Thelonious Monk was in Paris following a brief European concert tour, and agreed to appear on "Jazz Portrait" although it's not entirely clear why. Renaud keeps referring to being in Monk's kitchen hearing him play twenty years ago, and while his repeated mention of this encounter makes him sound like an unironic version of LCD Soundsystem's "Losing My Edge" (I was there!), it's possible that Monk was trying to do an old acquaintance a favor. But the extended passages we see of Monk trying to deflect Renaud's inane questions are simply painful to watch. At one point during the taping, Monk gets up and implores the man to forget the show altogether. "Let's go get some dinner!" 

Gomis's presentation of the material, largely untouched, not only displays the technical mechanics involved in "making TV," although there's that. When Monk doesn't provide satisfactory answers to Renaud's questions, the crew adopts a plan-b mode, showing Monk playing during extended shots, and then later shooting B-roll with Renaud pretending to listen appreciatively. But more than this, we are seeing how a media apparatus deals with an artist it finds difficult or uncooperative. French TV is trying to sell a product called "Thelonious Monk," and the man himself is perceived as an impediment to that pandering. Renaud and "Jazz Portraits" want to create a simplistic biography for Monk that explains his art -- his relationship with wife Nellie Monk, his early study of classical music, a supposed rejection of his first compositions as too "avant-garde" -- and it's evident to Monk that it's idiotic.

Rewind and Play would be fascinating enough if all Gomis did was deconstruct Renaud's project and highlight Monk's resistance to it. But because the producers could not accomplish the back-and-forth they wanted, with Monk playing a piece and Renaud's questions and comments explaining it, they ended up just letting Monk play. We hear classics like "'Round Midnight," "Crepuscle With Nellie," "Epistrophy," and more, and when we're given the chance to just listen to Monk, the formal meaning of his work is perfectly clear.
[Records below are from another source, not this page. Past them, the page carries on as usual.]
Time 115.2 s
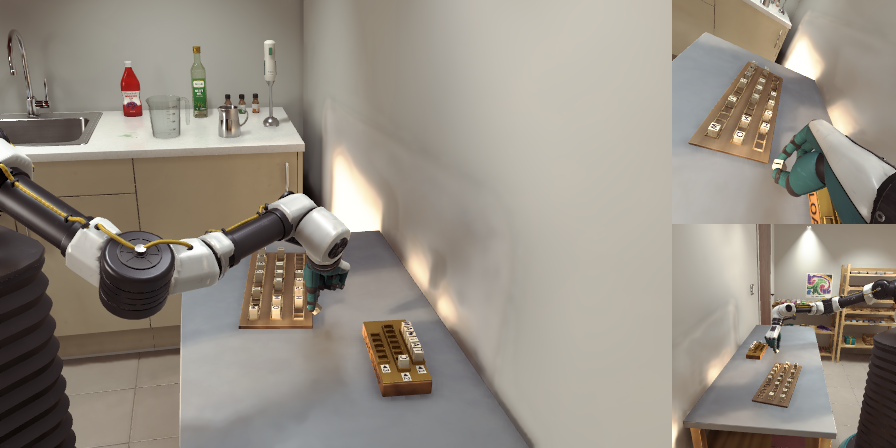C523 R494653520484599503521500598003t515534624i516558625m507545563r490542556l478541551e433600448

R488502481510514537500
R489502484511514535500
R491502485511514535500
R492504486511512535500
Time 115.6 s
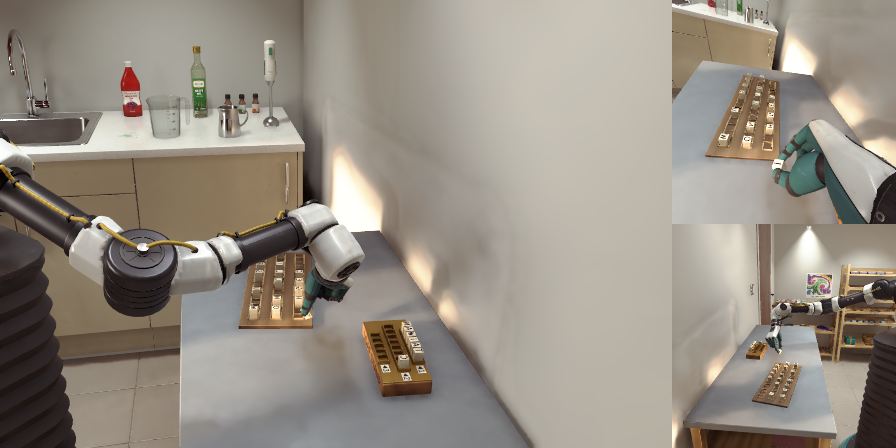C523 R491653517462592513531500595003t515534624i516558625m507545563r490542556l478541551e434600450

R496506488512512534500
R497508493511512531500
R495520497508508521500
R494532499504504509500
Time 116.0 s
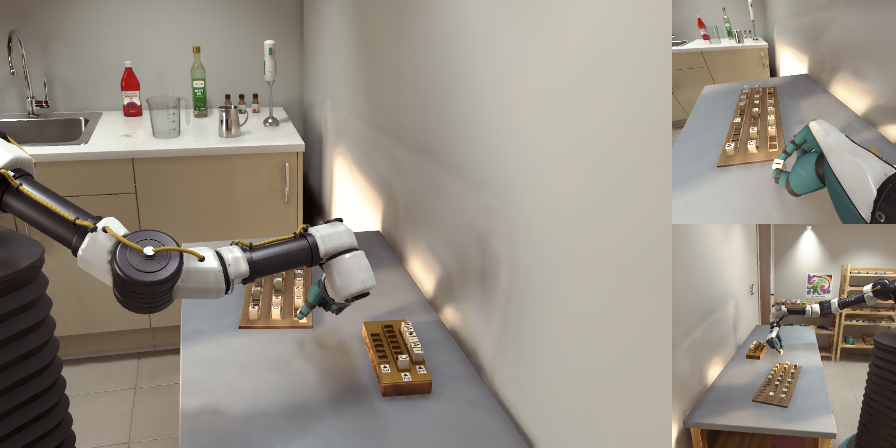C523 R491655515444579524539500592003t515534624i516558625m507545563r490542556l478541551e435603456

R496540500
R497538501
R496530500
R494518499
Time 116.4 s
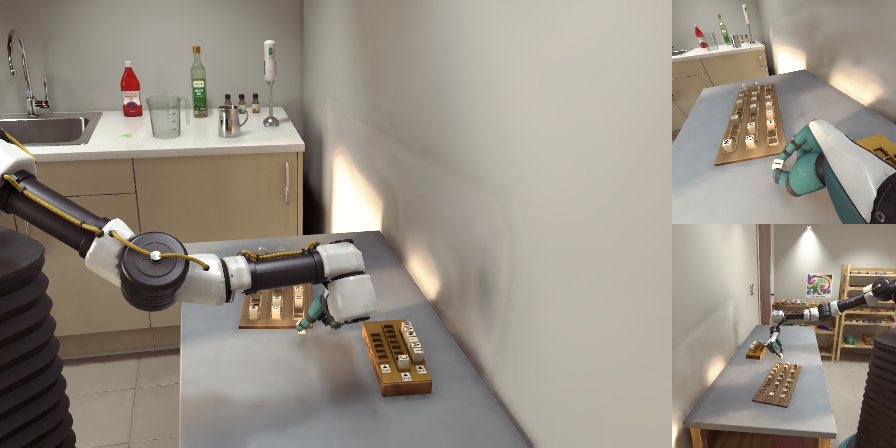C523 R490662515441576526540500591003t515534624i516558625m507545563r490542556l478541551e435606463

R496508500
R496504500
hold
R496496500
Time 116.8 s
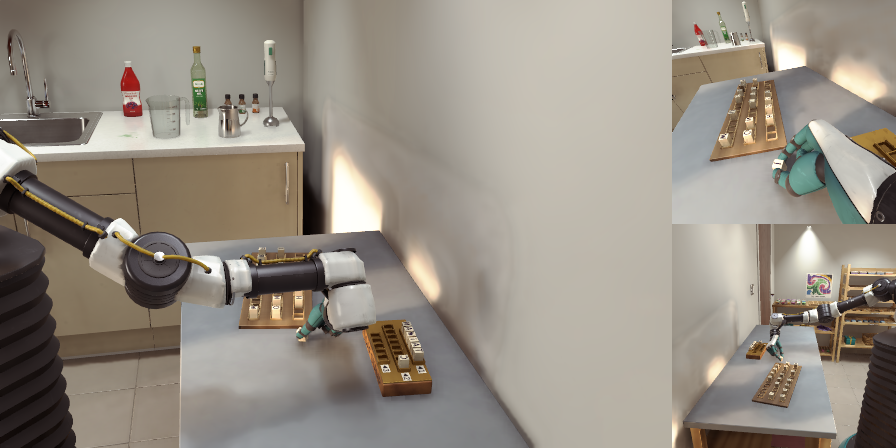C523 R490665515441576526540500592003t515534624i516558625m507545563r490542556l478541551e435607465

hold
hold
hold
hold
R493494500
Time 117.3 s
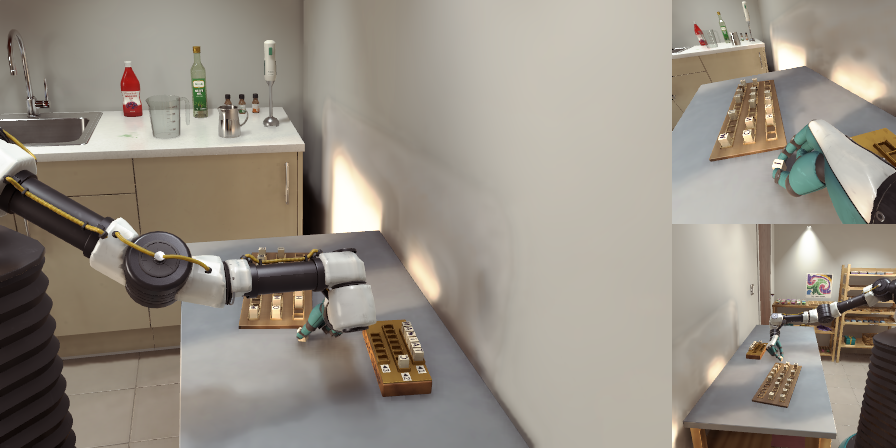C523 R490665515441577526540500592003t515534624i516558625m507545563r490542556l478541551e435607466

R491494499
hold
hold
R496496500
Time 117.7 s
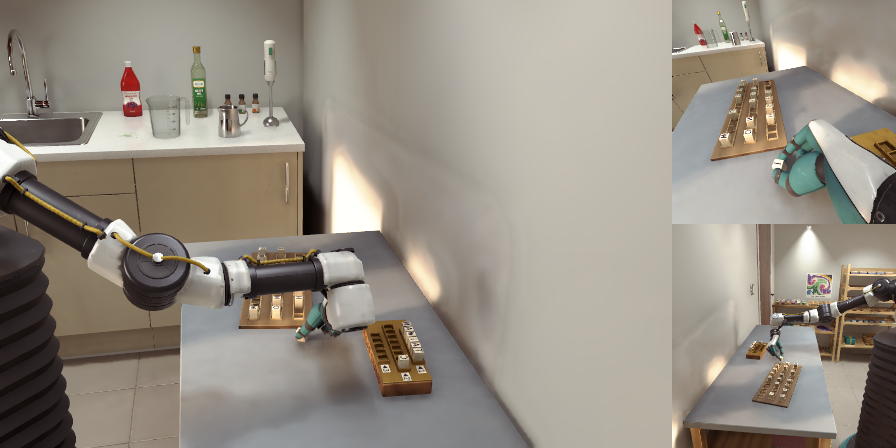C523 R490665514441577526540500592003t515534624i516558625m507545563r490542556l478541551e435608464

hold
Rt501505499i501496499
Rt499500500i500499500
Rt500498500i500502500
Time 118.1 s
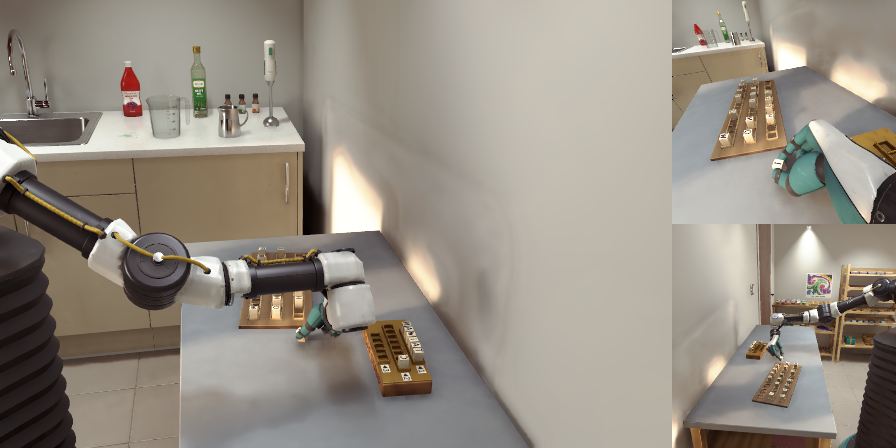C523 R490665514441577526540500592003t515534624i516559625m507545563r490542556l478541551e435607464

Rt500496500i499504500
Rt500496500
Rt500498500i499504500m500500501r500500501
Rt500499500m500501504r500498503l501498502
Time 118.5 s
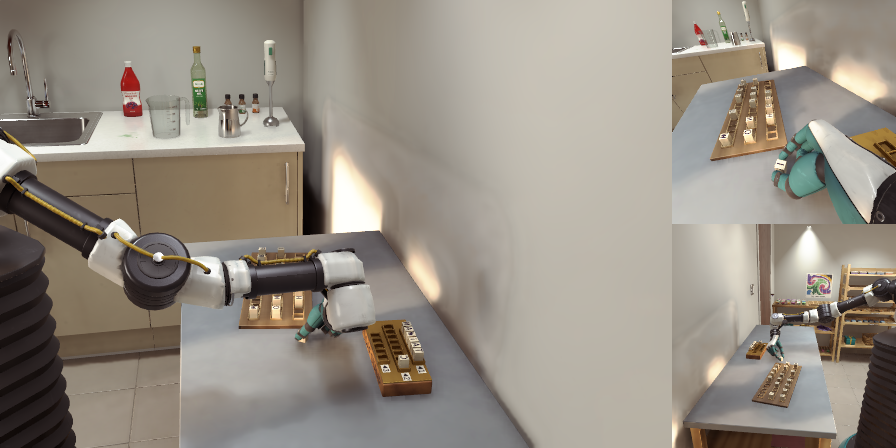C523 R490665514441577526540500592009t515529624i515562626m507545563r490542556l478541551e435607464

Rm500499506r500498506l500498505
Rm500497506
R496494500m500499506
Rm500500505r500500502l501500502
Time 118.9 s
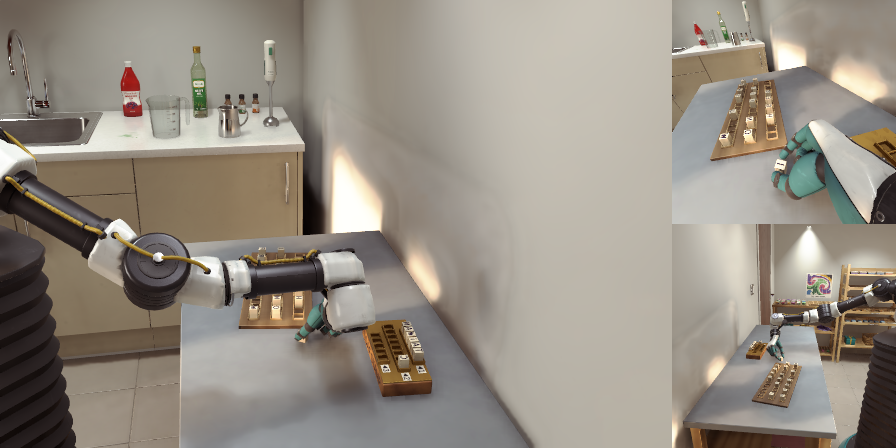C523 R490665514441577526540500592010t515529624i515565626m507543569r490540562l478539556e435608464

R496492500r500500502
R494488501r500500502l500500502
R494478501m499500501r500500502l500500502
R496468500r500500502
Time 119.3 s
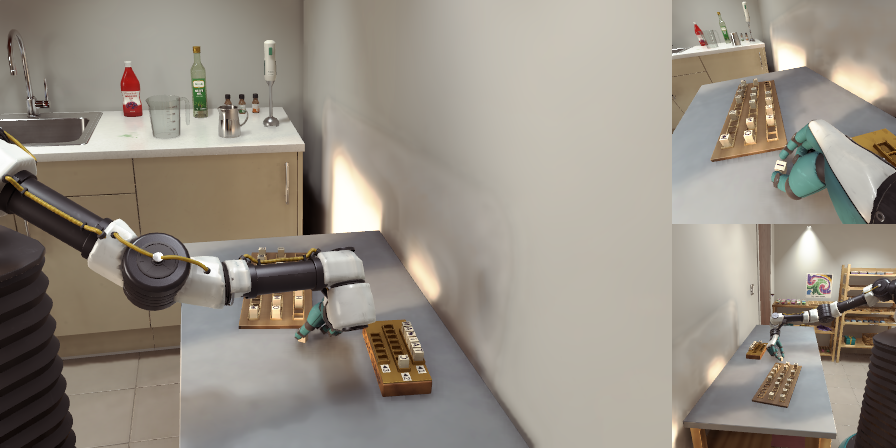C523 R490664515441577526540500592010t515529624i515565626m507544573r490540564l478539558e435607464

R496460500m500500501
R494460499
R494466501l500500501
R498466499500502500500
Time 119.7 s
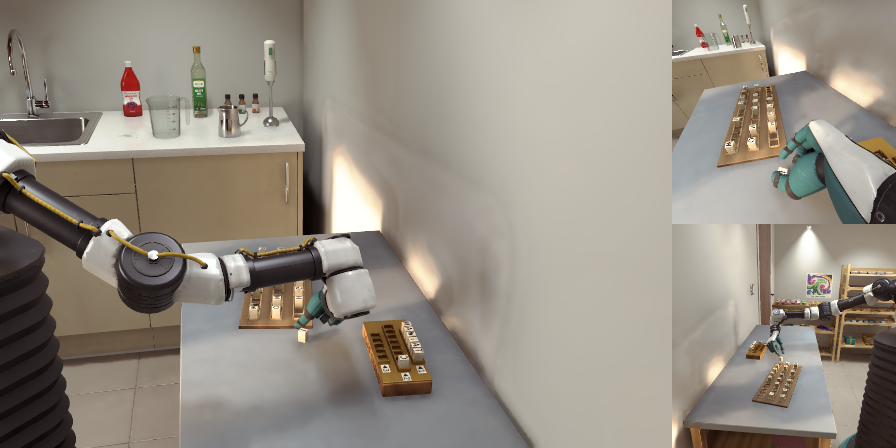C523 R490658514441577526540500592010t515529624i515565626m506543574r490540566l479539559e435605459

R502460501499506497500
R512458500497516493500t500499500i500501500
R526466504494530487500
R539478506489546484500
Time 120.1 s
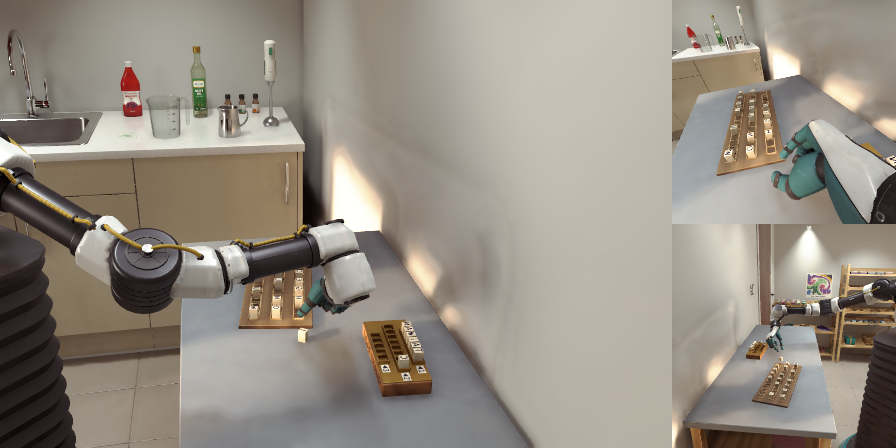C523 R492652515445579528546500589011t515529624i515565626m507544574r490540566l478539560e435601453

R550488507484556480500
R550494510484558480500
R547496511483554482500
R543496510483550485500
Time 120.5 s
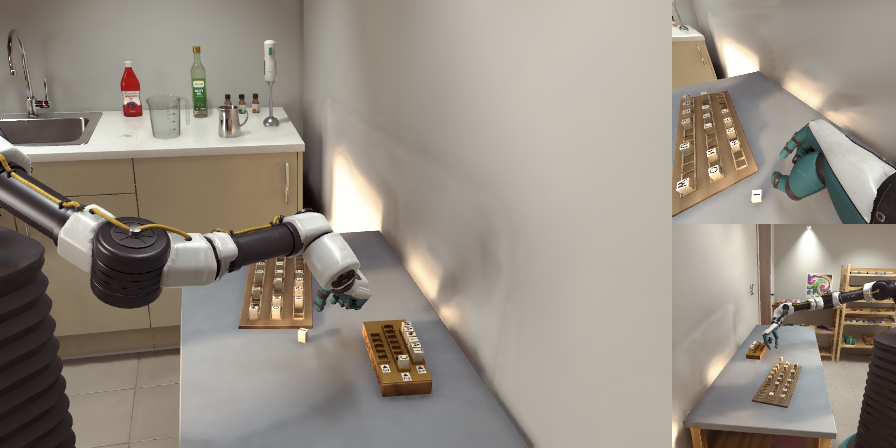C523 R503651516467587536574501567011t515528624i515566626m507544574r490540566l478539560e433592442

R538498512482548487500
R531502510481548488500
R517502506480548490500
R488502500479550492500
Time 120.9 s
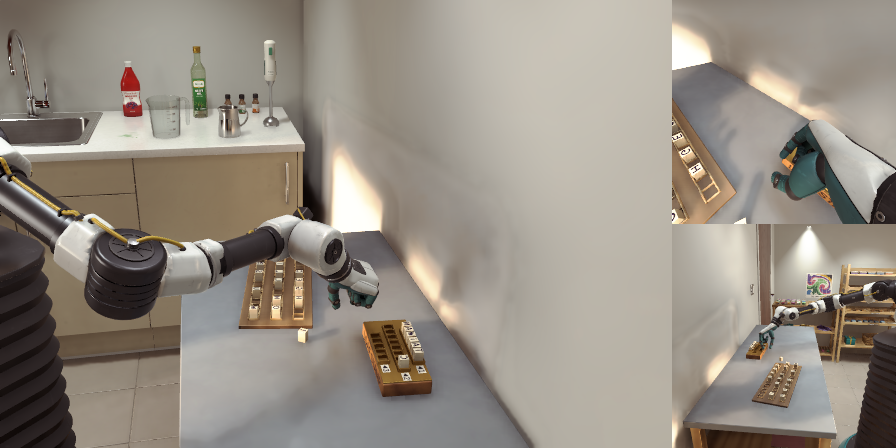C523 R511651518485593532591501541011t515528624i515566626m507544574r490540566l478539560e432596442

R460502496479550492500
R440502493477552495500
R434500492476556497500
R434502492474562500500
From his skirting around the tonal center, to his use of keyboard runs and flourishes as punctuation, clearing the decks for a new musical idea, it's all right there. The fact that stagehands and lighting techs wander around him while he plays, as if he were tickling the ivories in some rundown piano bar, just shows that Monk could be brilliant under even the worst circumstances.

Final thought: Renaud's treatment of Monk was indeed condescending, but was it racist? Perhaps; one could hardly imagine a TV producer treating a white cultural icon like this, and if they did, they'd probably be more inclined to give everyone involved a proper dressing-down. At the same time, it doesn't mitigate the specificity of racism to recognize that, after all, racism is a particular strain of human stupidity, and Rewind and Play is a document that displays great art's ability to transcend even the most thoroughgoing mediocrity.